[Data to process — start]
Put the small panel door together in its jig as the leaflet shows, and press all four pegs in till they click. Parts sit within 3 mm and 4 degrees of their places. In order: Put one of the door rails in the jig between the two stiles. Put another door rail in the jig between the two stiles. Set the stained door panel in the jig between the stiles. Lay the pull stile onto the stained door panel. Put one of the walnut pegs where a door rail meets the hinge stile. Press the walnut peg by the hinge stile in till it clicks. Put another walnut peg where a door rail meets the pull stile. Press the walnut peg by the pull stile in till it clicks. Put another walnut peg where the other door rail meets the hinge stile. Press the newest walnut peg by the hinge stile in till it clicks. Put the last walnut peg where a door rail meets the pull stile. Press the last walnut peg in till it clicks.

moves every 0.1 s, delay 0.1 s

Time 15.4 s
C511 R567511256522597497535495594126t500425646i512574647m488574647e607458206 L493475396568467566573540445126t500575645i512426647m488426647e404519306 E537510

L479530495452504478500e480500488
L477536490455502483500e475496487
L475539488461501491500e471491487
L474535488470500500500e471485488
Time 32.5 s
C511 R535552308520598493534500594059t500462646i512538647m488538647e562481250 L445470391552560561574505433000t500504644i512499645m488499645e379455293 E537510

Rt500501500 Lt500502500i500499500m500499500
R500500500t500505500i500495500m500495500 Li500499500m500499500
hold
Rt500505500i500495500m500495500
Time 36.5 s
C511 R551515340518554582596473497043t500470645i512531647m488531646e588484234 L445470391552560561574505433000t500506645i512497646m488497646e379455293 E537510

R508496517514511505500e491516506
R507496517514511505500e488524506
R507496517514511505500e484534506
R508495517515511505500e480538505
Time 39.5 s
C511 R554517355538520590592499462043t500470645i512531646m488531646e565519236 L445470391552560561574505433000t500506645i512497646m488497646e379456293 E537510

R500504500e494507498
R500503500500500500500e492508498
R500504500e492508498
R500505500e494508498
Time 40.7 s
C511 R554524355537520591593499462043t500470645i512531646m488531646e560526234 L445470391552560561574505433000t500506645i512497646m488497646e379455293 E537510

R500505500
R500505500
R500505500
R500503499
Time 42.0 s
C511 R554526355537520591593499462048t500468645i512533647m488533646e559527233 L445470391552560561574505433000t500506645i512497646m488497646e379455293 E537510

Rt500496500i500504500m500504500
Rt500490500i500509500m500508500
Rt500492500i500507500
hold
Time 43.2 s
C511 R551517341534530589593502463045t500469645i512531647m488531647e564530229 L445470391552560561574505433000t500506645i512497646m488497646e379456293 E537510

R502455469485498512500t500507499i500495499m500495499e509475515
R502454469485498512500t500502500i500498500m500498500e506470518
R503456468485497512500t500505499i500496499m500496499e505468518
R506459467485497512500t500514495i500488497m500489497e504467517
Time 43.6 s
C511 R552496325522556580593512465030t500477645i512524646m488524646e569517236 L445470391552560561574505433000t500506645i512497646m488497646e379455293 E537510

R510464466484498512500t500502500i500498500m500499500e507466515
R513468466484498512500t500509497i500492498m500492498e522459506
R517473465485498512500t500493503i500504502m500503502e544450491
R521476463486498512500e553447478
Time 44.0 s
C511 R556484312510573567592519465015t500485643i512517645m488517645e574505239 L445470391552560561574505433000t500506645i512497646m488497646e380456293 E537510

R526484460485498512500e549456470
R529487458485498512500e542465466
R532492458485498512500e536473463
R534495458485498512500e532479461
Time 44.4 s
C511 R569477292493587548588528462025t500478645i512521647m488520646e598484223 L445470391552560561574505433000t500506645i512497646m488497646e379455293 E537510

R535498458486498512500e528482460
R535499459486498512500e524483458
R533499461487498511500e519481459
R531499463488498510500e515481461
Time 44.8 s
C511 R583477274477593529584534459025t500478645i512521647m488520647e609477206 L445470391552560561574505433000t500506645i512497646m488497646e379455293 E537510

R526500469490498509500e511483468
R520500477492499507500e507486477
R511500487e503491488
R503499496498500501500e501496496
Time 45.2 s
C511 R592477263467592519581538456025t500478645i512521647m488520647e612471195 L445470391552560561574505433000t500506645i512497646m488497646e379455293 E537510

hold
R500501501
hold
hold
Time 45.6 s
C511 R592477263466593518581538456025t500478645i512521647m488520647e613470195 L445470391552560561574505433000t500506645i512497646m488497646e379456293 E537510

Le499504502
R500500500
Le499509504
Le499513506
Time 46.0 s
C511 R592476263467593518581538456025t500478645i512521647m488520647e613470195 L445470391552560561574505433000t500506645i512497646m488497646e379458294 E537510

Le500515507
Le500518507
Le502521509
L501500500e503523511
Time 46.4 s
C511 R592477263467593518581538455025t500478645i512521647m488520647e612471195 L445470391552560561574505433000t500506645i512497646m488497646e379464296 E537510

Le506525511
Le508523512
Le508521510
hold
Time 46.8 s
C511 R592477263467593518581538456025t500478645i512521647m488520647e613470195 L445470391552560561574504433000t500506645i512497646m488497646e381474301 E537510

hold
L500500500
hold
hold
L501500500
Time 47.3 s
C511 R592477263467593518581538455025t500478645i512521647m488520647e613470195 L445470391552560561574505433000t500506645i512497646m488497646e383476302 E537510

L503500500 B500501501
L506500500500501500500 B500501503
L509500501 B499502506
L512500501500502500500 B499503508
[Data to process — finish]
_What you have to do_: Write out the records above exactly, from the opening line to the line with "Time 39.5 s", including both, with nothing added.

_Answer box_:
Put the small panel door together in its jig as the leaflet shows, and press all four pegs in till they click. Parts sit within 3 mm and 4 degrees of their places. In order: Put one of the door rails in the jig between the two stiles. Put another door rail in the jig between the two stiles. Set the stained door panel in the jig between the stiles. Lay the pull stile onto the stained door panel. Put one of the walnut pegs where a door rail meets the hinge stile. Press the walnut peg by the hinge stile in till it clicks. Put another walnut peg where a door rail meets the pull stile. Press the walnut peg by the pull stile in till it clicks. Put another walnut peg where the other door rail meets the hinge stile. Press the newest walnut peg by the hinge stile in till it clicks. Put the last walnut peg where a door rail meets the pull stile. Press the last walnut peg in till it clicks.

moves every 0.1 s, delay 0.1 s

Time 15.4 s
C511 R567511256522597497535495594126t500425646i512574647m488574647e607458206 L493475396568467566573540445126t500575645i512426647m488426647e404519306 E537510

L479530495452504478500e480500488
L477536490455502483500e475496487
L475539488461501491500e471491487
L474535488470500500500e471485488
Time 32.5 s
C511 R535552308520598493534500594059t500462646i512538647m488538647e562481250 L445470391552560561574505433000t500504644i512499645m488499645e379455293 E537510

Rt500501500 Lt500502500i500499500m500499500
R500500500t500505500i500495500m500495500 Li500499500m500499500
hold
Rt500505500i500495500m500495500
Time 36.5 s
C511 R551515340518554582596473497043t500470645i512531647m488531646e588484234 L445470391552560561574505433000t500506645i512497646m488497646e379455293 E537510

R508496517514511505500e491516506
R507496517514511505500e488524506
R507496517514511505500e484534506
R508495517515511505500e480538505
Time 39.5 s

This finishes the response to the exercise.